她詫異地看着手上的晶體,居然可以引起空間震動,這到底是個什麼東西?
晶體呈無色透明狀,質地堅硬表面平滑,散發着晶瑩的光澤。仔細觀看,似乎可以看到晶體內部,有一種液體在不斷的流動。
這到底是什麼?
「怎麼樣,不錯吧?」沈承右見她眼睛都不眨地盯着手上的「水晶」,就知道東西送對了。
呂瑤回過神來,淡定地瞥了他一眼:「別以為這樣我就會幫你,還不走?」
「ok,ok,走了,走了,拜。」
等沈承右離開後,她迫不及待地想要弄清楚,這個「水晶」樣的東西到底是什麼,迫於party還沒有結束,她只好強按下心思。
她將「水晶」放進包包中,暗中轉移進了空間。
還是等晚上回家再仔細研究研究。
從呂瑤和沈承右打鬥結束以後,包房裏就恢復熱鬧的氣氛,他們接着喝酒唱歌跳舞,好像剛才什麼也沒發生過一樣。
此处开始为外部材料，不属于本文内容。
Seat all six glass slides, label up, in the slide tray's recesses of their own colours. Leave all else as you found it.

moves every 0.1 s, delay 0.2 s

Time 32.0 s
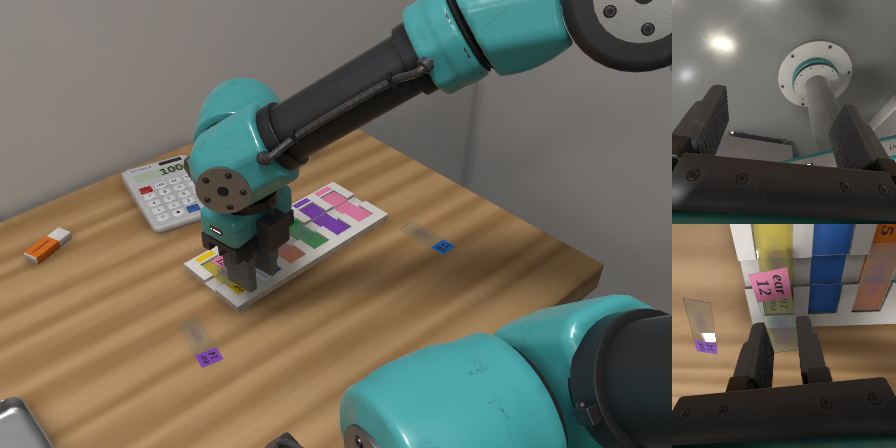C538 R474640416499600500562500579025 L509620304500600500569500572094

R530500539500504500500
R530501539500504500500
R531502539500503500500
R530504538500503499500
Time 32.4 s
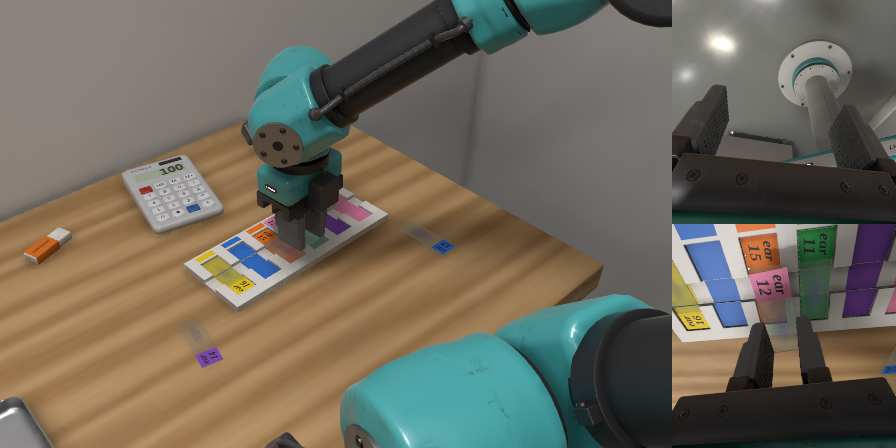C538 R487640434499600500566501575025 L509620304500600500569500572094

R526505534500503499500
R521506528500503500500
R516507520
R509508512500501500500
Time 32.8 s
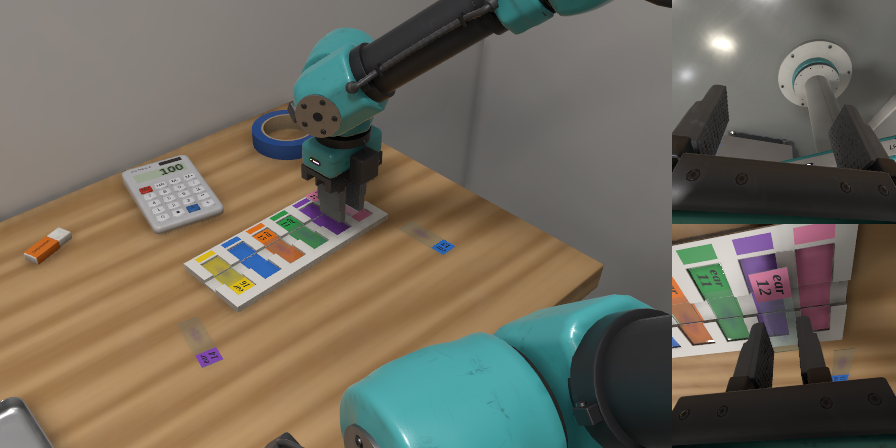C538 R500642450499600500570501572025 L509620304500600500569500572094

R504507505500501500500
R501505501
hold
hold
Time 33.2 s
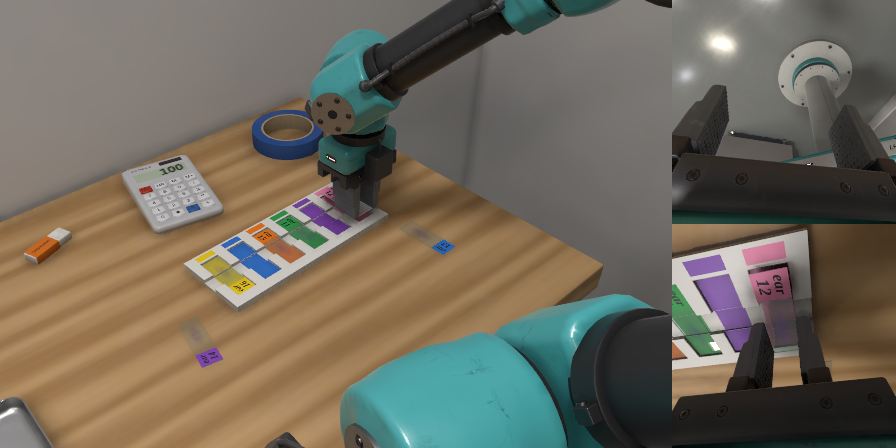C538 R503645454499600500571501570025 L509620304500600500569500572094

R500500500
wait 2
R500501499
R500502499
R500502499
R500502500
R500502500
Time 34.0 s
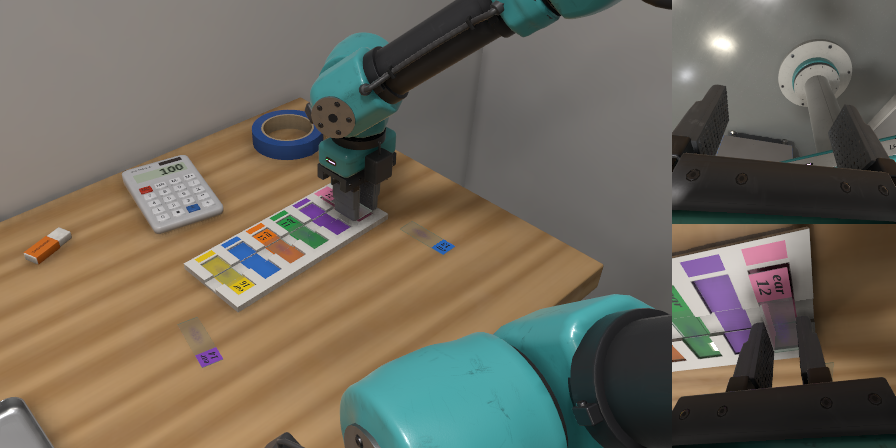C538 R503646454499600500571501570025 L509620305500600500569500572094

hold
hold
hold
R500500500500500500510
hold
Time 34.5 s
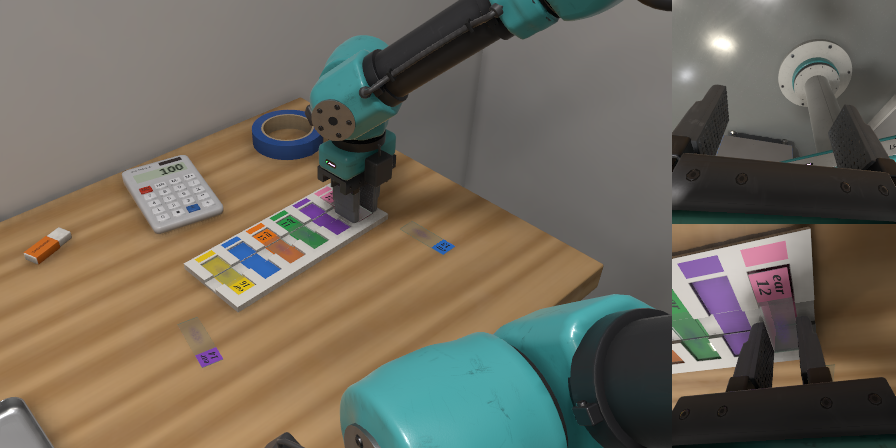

在這個房間裏的大多數人都是人精,當然知道什麼該問什麼不該問,有時候知道的多了不見得是見好事。
「什麼情況?」黃瑾禹兄妹倆走了過來。
這個男人,來得突然走得也莫名其妙,難道來一趟就是為了挨頓揍順便送禮?
「一言難盡,總之是我朋友,不會對我怎麼樣,真要認真算起來他還是我師傅,我這身拳腳功夫就是傳授的,身份,嗯,有點特殊。」她想了想也不知道該介紹沈承右。
「特殊?不就是軍人嘛,難道是特殊部隊的?」黃瑾禹不以為意道。
「你看出來了?」
「那麼明顯的站姿,走路的步伐距離每一步都一樣,再加上那麼能抗揍,答案不是很明顯?我想這裏也不止我一個人能看出來,大多數人都心裏有數。」
呂瑤揉了揉額頭,沈承右這個白痴。
好吧,她也有錯,一時沒忍住也沒管地點合不合適就開打。
包房裏都不是多嘴的人,應該不會有什麼麻煩,除了今天另外被邀請來的那幾個藝人。
「哥,那幾個人……」用眼神示意少女世代的方向。
「不必擔心,我會交代她們管好自己的嘴。」
「謝了,哥。」
沈承右走了,權至龍緊繃地神經才放鬆下來,緊蹙的眉頭也舒展開來。察覺到自己還一直抓着阿瑤的手腕,連忙鬆開。等他看到阿瑤手腕上那五道痕跡清晰地指痕時,不禁又皺起了眉頭,力氣太大,把手腕都給捏紅了。
呂瑤感覺到他的視線落在手腕上,她揉了揉手腕說:「沒關係,只是看着有點紅,過一會兒就好。」
「對不起。」
「沒事,那個,剛才不好意思,是不是嚇壞了。」
「嗯,真得嚇了我一跳,突然就打起來了。」至龍癟了癟嘴,可憐兮兮地說,呂瑤還沒見過哪個大男人這麼愛撒嬌。
「不用擔心,你也知道我力氣很大,從小到大打架我就沒輸過。」
「那個,」至龍伸出食指撓了撓頭,「他是你前男友?」
「mo?」呂瑤頓時感覺莫名其妙,怎麼思維跳躍跨度這麼大,還聯想到前男友身上了。